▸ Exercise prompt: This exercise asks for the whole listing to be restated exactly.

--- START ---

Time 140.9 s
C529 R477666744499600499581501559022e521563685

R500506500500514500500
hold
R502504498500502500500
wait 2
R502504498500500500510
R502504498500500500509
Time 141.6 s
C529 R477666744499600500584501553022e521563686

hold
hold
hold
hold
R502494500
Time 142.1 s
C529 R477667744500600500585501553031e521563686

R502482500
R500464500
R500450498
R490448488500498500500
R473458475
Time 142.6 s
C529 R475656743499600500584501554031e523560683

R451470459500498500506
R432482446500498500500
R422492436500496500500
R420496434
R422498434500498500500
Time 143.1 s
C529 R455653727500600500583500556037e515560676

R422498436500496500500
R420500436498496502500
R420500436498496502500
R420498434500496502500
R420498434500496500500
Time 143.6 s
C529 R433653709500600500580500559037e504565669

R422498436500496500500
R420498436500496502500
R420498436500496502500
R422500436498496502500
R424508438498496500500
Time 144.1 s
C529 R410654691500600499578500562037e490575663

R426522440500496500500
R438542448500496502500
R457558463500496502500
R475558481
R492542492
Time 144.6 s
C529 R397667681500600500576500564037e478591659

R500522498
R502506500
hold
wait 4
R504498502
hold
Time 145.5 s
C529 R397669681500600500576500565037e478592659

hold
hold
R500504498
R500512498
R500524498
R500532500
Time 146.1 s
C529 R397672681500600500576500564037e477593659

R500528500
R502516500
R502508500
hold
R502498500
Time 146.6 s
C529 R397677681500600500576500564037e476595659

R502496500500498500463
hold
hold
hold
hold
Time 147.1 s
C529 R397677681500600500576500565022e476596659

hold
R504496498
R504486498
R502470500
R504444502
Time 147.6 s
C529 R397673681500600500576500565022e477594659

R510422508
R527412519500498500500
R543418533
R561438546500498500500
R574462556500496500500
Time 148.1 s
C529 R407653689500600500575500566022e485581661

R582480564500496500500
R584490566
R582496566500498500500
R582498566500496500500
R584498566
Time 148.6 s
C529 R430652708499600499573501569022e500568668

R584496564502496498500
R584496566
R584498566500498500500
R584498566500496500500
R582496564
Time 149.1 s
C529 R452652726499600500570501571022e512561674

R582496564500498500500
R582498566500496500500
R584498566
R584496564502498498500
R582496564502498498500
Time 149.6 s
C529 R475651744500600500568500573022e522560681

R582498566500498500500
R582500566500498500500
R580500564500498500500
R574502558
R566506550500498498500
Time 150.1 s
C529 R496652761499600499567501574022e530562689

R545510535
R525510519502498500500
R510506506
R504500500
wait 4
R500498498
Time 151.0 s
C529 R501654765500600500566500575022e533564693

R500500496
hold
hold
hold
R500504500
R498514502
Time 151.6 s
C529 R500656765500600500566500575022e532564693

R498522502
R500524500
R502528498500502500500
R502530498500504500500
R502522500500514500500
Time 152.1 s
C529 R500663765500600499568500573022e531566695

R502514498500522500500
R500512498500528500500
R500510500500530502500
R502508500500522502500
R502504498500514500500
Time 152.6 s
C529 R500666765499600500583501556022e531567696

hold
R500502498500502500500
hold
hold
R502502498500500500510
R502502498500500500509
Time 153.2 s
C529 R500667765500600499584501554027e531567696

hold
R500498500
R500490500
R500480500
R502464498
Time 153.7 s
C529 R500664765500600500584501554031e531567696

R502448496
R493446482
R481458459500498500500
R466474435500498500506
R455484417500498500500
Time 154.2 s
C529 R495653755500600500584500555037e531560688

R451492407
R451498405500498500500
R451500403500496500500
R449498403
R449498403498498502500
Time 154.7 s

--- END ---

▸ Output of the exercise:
Time 140.9 s
C529 R477666744499600499581501559022e521563685

R500506500500514500500
hold
R502504498500502500500
wait 2
R502504498500500500510
R502504498500500500509
Time 141.6 s
C529 R477666744499600500584501553022e521563686

hold
hold
hold
hold
R502494500
Time 142.1 s
C529 R477667744500600500585501553031e521563686

R502482500
R500464500
R500450498
R490448488500498500500
R473458475
Time 142.6 s
C529 R475656743499600500584501554031e523560683

R451470459500498500506
R432482446500498500500
R422492436500496500500
R420496434
R422498434500498500500
Time 143.1 s
C529 R455653727500600500583500556037e515560676

R422498436500496500500
R420500436498496502500
R420500436498496502500
R420498434500496502500
R420498434500496500500
Time 143.6 s
C529 R433653709500600500580500559037e504565669

R422498436500496500500
R420498436500496502500
R420498436500496502500
R422500436498496502500
R424508438498496500500
Time 144.1 s
C529 R410654691500600499578500562037e490575663

R426522440500496500500
R438542448500496502500
R457558463500496502500
R475558481
R492542492
Time 144.6 s
C529 R397667681500600500576500564037e478591659

R500522498
R502506500
hold
wait 4
R504498502
hold
Time 145.5 s
C529 R397669681500600500576500565037e478592659

hold
hold
R500504498
R500512498
R500524498
R500532500
Time 146.1 s
C529 R397672681500600500576500564037e477593659

R500528500
R502516500
R502508500
hold
R502498500
Time 146.6 s
C529 R397677681500600500576500564037e476595659

R502496500500498500463
hold
hold
hold
hold
Time 147.1 s
C529 R397677681500600500576500565022e476596659

hold
R504496498
R504486498
R502470500
R504444502
Time 147.6 s
C529 R397673681500600500576500565022e477594659

R510422508
R527412519500498500500
R543418533
R561438546500498500500
R574462556500496500500
Time 148.1 s
C529 R407653689500600500575500566022e485581661

R582480564500496500500
R584490566
R582496566500498500500
R582498566500496500500
R584498566
Time 148.6 s
C529 R430652708499600499573501569022e500568668

R584496564502496498500
R584496566
R584498566500498500500
R584498566500496500500
R582496564
Time 149.1 s
C529 R452652726499600500570501571022e512561674

R582496564500498500500
R582498566500496500500
R584498566
R584496564502498498500
R582496564502498498500
Time 149.6 s
C529 R475651744500600500568500573022e522560681

R582498566500498500500
R582500566500498500500
R580500564500498500500
R574502558
R566506550500498498500
Time 150.1 s
C529 R496652761499600499567501574022e530562689

R545510535
R525510519502498500500
R510506506
R504500500
wait 4
R500498498
Time 151.0 s
C529 R501654765500600500566500575022e533564693

R500500496
hold
hold
hold
R500504500
R498514502
Time 151.6 s
C529 R500656765500600500566500575022e532564693

R498522502
R500524500
R502528498500502500500
R502530498500504500500
R502522500500514500500
Time 152.1 s
C529 R500663765500600499568500573022e531566695

R502514498500522500500
R500512498500528500500
R500510500500530502500
R502508500500522502500
R502504498500514500500
Time 152.6 s
C529 R500666765499600500583501556022e531567696

hold
R500502498500502500500
hold
hold
R502502498500500500510
R502502498500500500509
Time 153.2 s
C529 R500667765500600499584501554027e531567696

hold
R500498500
R500490500
R500480500
R502464498
Time 153.7 s
C529 R500664765500600500584501554031e531567696

R502448496
R493446482
R481458459500498500500
R466474435500498500506
R455484417500498500500
Time 154.2 s
C529 R495653755500600500584500555037e531560688

R451492407
R451498405500498500500
R451500403500496500500
R449498403
R449498403498498502500
Time 154.7 s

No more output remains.